Marisia nodded, sensing her mother's doubt, but determined to prove herself—to endure worse than anything her sister had faced, and emerge unbroken. "Good," she said, turning toward the door. But before she could take another step, Scarlet's voice cut through the air, thick with condescending righteousness.

"That [Aura] you conjured on the spot—it's something," she chuckled, low and knowing. "So noble, so precise. Justice, righteousness, all wrapped in that cold, calculated shine. But I see you~"

Marisia turned her head, her brow furrowed, eyes narrowing with wary distrust. "What are you getting at?"

"My dear," she said, rising and circling the desk with deliberate grace. "You could've pleaded with your father—his soft little heart wouldn't have refused. You could've struck a deal with me to train you while I found a new candidate. Or spirited your sister away and begged your sentimental father to keep her hidden. You might've even bided your time, waited for me to produce more heirs, and then defined my training methods to your father, forcing my hand into a more 'reasonable' regime." Her smile thinned, a blade in disguise. "But you did none of that."

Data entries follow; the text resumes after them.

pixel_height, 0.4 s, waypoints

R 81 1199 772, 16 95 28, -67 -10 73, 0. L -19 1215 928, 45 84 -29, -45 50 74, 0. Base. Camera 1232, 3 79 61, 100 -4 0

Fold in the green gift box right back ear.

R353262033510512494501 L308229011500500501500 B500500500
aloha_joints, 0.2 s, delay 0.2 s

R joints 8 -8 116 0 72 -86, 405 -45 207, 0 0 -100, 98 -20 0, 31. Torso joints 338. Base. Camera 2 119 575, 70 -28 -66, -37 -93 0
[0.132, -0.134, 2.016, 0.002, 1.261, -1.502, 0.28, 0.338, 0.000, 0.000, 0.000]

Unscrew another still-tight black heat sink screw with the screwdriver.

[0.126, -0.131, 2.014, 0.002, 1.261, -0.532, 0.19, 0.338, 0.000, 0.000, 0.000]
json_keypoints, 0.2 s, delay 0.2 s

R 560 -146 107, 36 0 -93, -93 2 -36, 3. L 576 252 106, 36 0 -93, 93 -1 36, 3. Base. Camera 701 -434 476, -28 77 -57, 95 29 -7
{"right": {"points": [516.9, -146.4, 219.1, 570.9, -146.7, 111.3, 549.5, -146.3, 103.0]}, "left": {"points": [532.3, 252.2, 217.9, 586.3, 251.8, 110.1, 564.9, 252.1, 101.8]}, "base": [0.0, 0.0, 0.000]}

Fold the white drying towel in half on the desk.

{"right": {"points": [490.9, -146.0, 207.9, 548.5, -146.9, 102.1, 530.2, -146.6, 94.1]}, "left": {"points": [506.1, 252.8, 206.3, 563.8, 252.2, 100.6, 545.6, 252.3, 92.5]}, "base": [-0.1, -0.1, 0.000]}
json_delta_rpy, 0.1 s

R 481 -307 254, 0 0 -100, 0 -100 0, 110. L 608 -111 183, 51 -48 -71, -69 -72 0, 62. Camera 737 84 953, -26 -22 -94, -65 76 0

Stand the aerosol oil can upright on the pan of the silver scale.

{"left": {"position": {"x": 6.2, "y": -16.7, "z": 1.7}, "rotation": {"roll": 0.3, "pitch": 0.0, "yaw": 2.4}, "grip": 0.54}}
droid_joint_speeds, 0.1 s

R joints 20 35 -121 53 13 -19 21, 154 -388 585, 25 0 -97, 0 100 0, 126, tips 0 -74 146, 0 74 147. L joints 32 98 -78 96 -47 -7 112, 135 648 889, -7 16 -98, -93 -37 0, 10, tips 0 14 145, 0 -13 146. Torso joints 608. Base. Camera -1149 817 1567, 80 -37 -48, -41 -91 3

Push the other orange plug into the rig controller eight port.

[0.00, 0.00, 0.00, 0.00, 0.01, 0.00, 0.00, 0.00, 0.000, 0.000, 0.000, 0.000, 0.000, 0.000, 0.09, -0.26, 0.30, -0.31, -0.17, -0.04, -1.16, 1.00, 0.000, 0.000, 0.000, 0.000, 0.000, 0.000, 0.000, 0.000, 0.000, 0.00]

"But—" Marisia began, her voice tense with protest, but her mother sliced through it with practiced ease, silencing her before the thought could form.

"We can change the deal," her smile stretched wider, serpentine and amused. "But you'll never be heir—not in that version. Your sister would get a quiet, peaceful life. I'll birth another two, maybe three pups. One of them's bound to be decent, and I'll settle for a softer training regime. You?" Her arms opened as if presenting a prize. "No torture. No expectations. Just a life free of pain and pressure. Isn't that perfect? For me, certainly. I'll find another promising disciple somewhere. Blood is preferred, yes—but never essential."

Marisia stood still, her mouth opening, but no words emerged—she didn't want to accept this. She wanted to argue, to deny it all, yet that same echo pulsed in her chest: the hunger, the ambition, the raw craving to be seen. Not for kindness. Not for sacrifice. But for triumph—she wanted to be the sun, the unreachable peak.

Scarlet broke the silence with a low, knowing chuckle. "We are not so different, you and I," she said, voice dipped in amusement and something darker—like pride laced with poison.